In realtà il brano è nato proprio così: avevo trovato questo campione e ho iniziato subito a scriverci sopra. Nel ritornello mi è uscita questa espressione, Occhi diamanti, e sia per il suono che per il titolo, ho pensato subito che potesse essere il seguito perfetto di Occhi da gangster.

Il brano ha un tema e ha vibe molto ispirata alle colonne sonore, con una forte componente cinematografica, quindi chiamare Joan Thiele è stato ovviamente naturale.

Sono contento di aver dato vita a una sorta di “secondo episodio” di questa saga, che poi dopo Sanremo, dove avevamo collaborato insieme, mi sembrava anche un modo naturale per completare questo cerchio di collaborazioni del 2025.

Sei anche tornato a collaborare con Tony Boy…

Ci tenevo molto ad avere Tony Boy nel disco. Quella traccia, paradossalmente, è la più vecchia del progetto: l’ho scritta nel 2021, prima ancora di Correre.

È rimasta ferma per anni, nel cassetto, poi alla fine è passato il tempo giusto per farla riemergere.

Quando abbiamo fatto il pezzo con Capo Plaza da lui e gli ho fatto sentire un po’ di brani del disco e gli ho fatto sentire alcune cose nuove, e tra quelle ho tirato fuori quella traccia lì. L’ho riascoltata e mi sono detto che la sua strofa ci sarebbe stata perfettamente e così l’ho tirato dentro di nuovo.

Per chiudere il discorso dei feat, c’è Colapesce

Anche lì è un po’ lo stesso discorso, nel senso che inizialmente quel brano l’avevo aperto con Golden Yearss per lavorare sul suo progetto. All’inizio c’era un papabile ritornello di un tipo inglese, che poi non è entrato nella versione finale.
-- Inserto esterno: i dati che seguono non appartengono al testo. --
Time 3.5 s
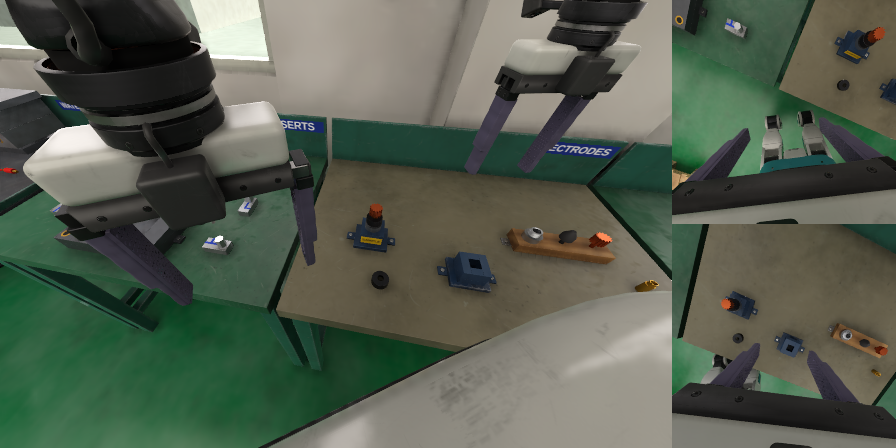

Io però ho sempre creduto tanto in quella canzone e ho avuto questo ritornello libero per mesi. A una certa ho pensato a Lorenzo e mi sembrava che calzasse a pennello. Lui ha collaborato anche per Lunedì blu, quindi a livello, appunto, organico del disco è stato bello averlo.

Ultima domanda per chiudere l’intervista in leggerezza, visto che all’interno del disco hai fatto diversi riferimenti. Qual è il tuo cattivo preferito di Dragon Ball?

Il mio cattivo preferito di Dragon Ball? Piccolo, Junior, che poi tra l’altro diventa buono. È anche tra i miei personaggi preferiti in generale proprio della serie.